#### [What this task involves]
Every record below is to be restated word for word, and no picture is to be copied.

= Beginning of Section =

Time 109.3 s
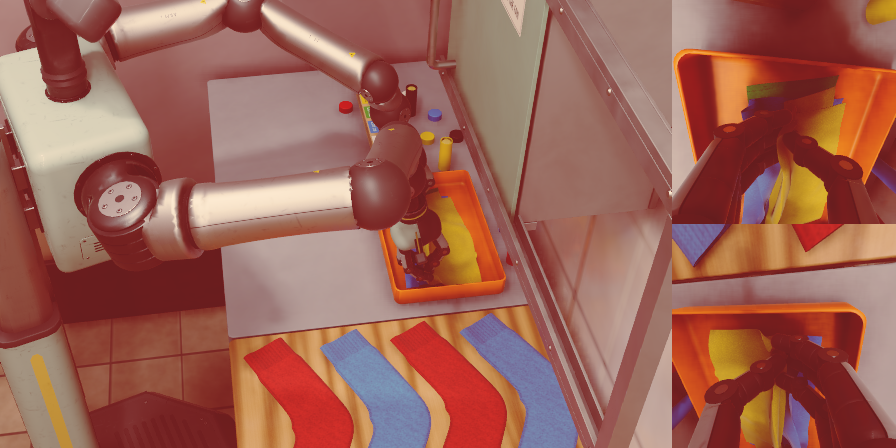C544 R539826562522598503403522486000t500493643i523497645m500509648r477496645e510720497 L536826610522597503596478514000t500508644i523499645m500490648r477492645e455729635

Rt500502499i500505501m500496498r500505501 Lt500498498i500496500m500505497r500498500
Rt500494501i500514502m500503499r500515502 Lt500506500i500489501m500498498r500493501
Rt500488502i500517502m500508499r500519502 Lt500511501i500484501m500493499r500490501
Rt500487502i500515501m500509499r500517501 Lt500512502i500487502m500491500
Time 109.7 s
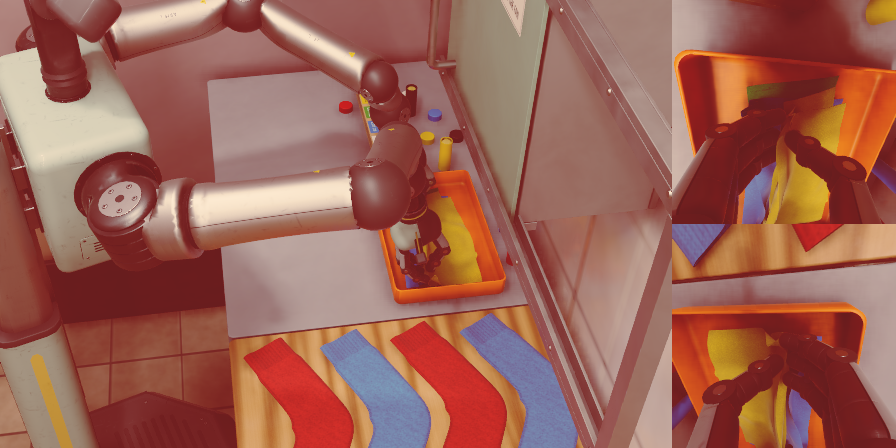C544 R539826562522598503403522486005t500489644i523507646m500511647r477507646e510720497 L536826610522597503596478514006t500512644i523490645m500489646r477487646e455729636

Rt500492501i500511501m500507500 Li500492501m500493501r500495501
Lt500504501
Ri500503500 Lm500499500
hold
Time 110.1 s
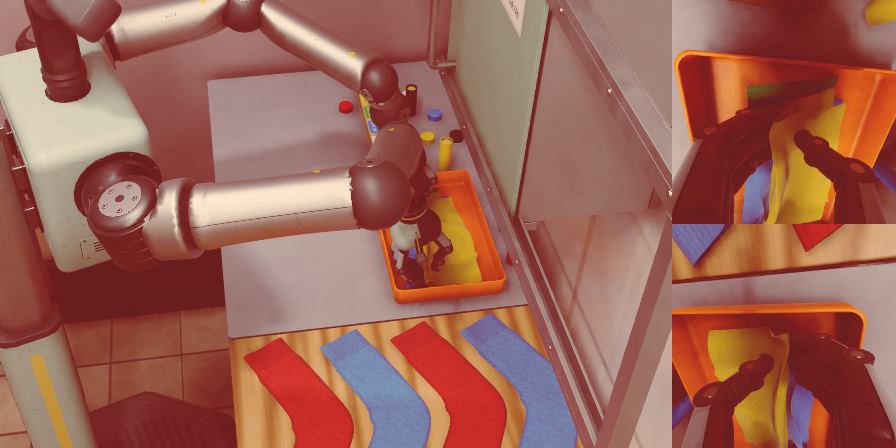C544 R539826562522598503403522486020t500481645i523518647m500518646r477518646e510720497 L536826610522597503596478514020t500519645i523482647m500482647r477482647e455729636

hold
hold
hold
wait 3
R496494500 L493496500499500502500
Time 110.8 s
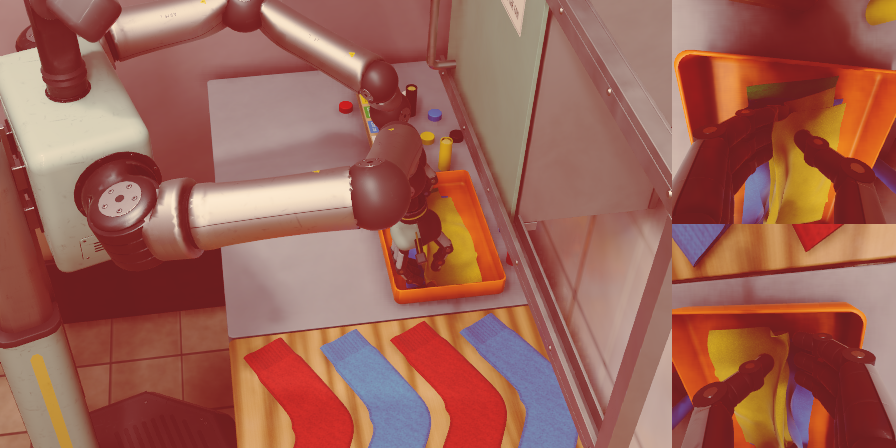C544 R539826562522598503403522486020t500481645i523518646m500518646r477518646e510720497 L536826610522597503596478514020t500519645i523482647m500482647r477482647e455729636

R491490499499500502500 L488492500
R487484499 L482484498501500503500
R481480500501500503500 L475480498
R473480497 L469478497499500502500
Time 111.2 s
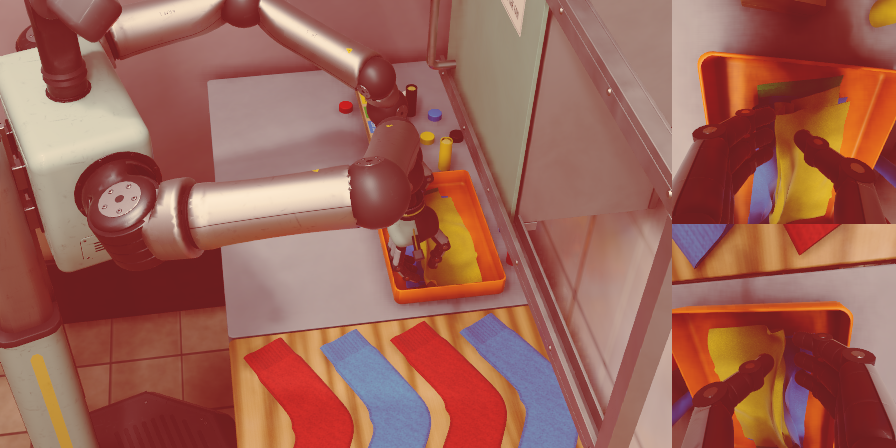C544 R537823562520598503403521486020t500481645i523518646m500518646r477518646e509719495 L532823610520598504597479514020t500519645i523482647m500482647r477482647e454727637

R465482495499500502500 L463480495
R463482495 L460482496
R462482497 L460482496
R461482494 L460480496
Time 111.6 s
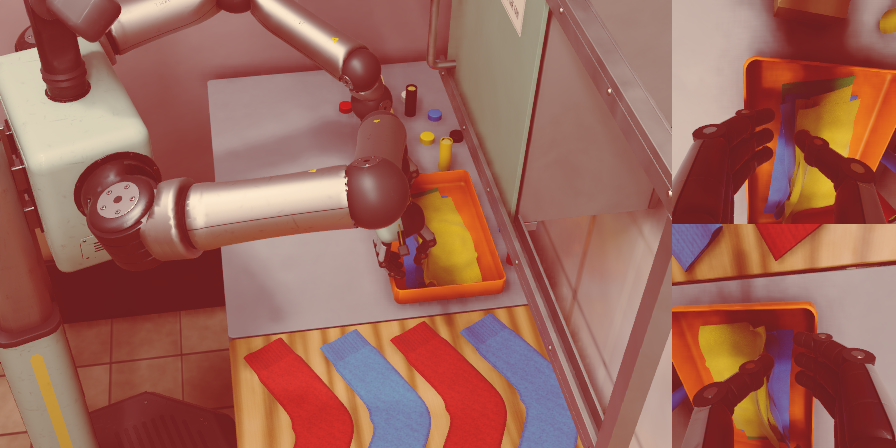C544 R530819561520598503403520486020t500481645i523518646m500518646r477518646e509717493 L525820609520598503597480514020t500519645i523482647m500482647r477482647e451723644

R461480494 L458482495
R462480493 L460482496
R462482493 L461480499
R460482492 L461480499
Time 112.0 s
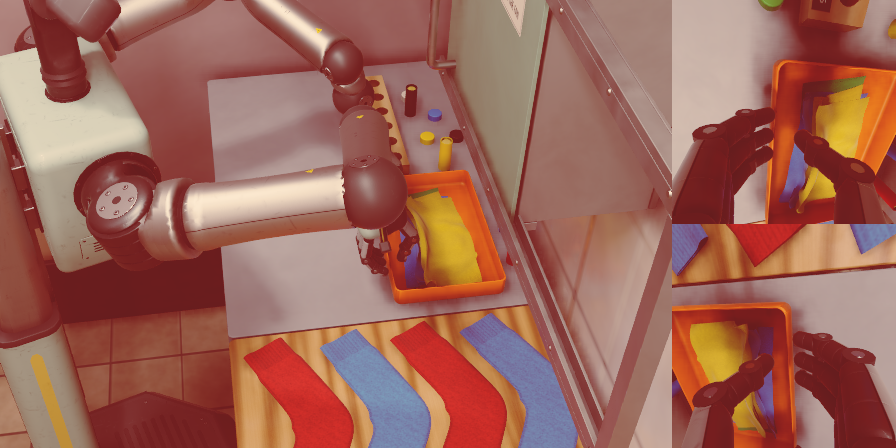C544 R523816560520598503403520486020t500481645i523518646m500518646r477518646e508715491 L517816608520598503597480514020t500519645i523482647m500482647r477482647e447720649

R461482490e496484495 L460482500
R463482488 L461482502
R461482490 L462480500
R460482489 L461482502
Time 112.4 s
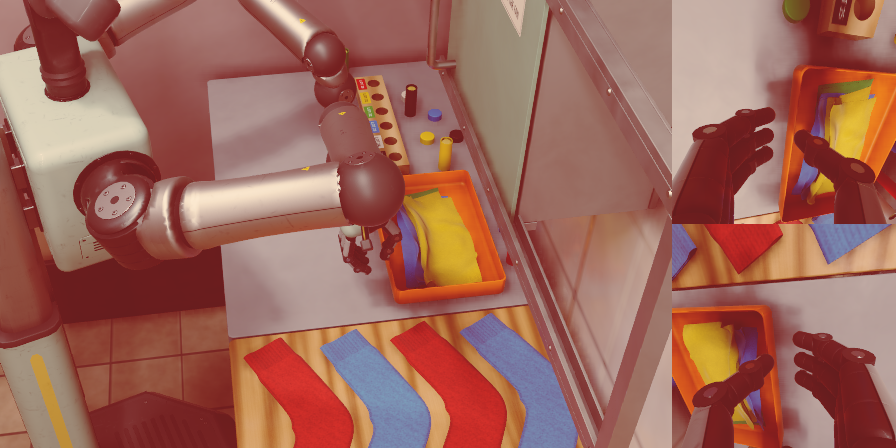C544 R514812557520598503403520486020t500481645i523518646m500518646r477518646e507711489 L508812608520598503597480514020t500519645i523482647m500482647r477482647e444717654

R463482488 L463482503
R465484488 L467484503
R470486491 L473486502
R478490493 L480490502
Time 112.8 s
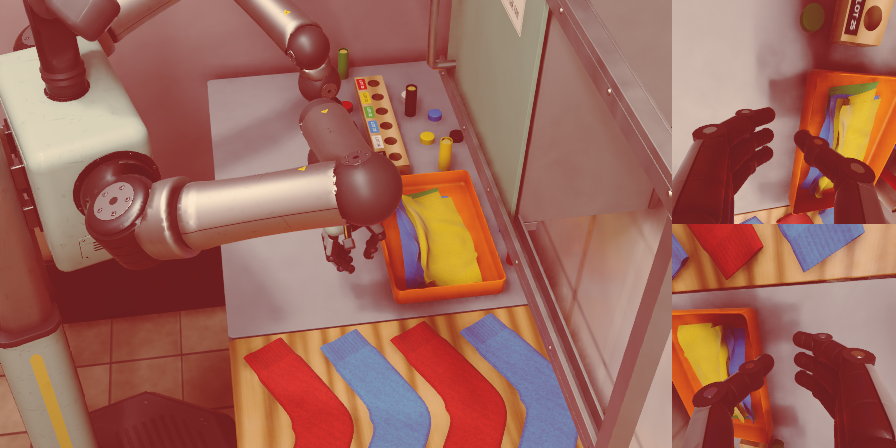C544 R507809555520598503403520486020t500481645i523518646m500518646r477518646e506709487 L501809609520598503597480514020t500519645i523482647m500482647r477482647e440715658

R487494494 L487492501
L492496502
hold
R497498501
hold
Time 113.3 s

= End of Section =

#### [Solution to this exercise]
Time 109.3 s
C544 R539826562522598503403522486000t500493643i523497645m500509648r477496645e510720497 L536826610522597503596478514000t500508644i523499645m500490648r477492645e455729635

Rt500502499i500505501m500496498r500505501 Lt500498498i500496500m500505497r500498500
Rt500494501i500514502m500503499r500515502 Lt500506500i500489501m500498498r500493501
Rt500488502i500517502m500508499r500519502 Lt500511501i500484501m500493499r500490501
Rt500487502i500515501m500509499r500517501 Lt500512502i500487502m500491500
Time 109.7 s
C544 R539826562522598503403522486005t500489644i523507646m500511647r477507646e510720497 L536826610522597503596478514006t500512644i523490645m500489646r477487646e455729636

Rt500492501i500511501m500507500 Li500492501m500493501r500495501
Lt500504501
Ri500503500 Lm500499500
hold
Time 110.1 s
C544 R539826562522598503403522486020t500481645i523518647m500518646r477518646e510720497 L536826610522597503596478514020t500519645i523482647m500482647r477482647e455729636

hold
hold
hold
wait 3
R496494500 L493496500499500502500
Time 110.8 s
C544 R539826562522598503403522486020t500481645i523518646m500518646r477518646e510720497 L536826610522597503596478514020t500519645i523482647m500482647r477482647e455729636

R491490499499500502500 L488492500
R487484499 L482484498501500503500
R481480500501500503500 L475480498
R473480497 L469478497499500502500
Time 111.2 s
C544 R537823562520598503403521486020t500481645i523518646m500518646r477518646e509719495 L532823610520598504597479514020t500519645i523482647m500482647r477482647e454727637

R465482495499500502500 L463480495
R463482495 L460482496
R462482497 L460482496
R461482494 L460480496
Time 111.6 s
C544 R530819561520598503403520486020t500481645i523518646m500518646r477518646e509717493 L525820609520598503597480514020t500519645i523482647m500482647r477482647e451723644

R461480494 L458482495
R462480493 L460482496
R462482493 L461480499
R460482492 L461480499
Time 112.0 s
C544 R523816560520598503403520486020t500481645i523518646m500518646r477518646e508715491 L517816608520598503597480514020t500519645i523482647m500482647r477482647e447720649

R461482490e496484495 L460482500
R463482488 L461482502
R461482490 L462480500
R460482489 L461482502
Time 112.4 s
C544 R514812557520598503403520486020t500481645i523518646m500518646r477518646e507711489 L508812608520598503597480514020t500519645i523482647m500482647r477482647e444717654

R463482488 L463482503
R465484488 L467484503
R470486491 L473486502
R478490493 L480490502
Time 112.8 s
C544 R507809555520598503403520486020t500481645i523518646m500518646r477518646e506709487 L501809609520598503597480514020t500519645i523482647m500482647r477482647e440715658

R487494494 L487492501
L492496502
hold
R497498501
hold
Time 113.3 s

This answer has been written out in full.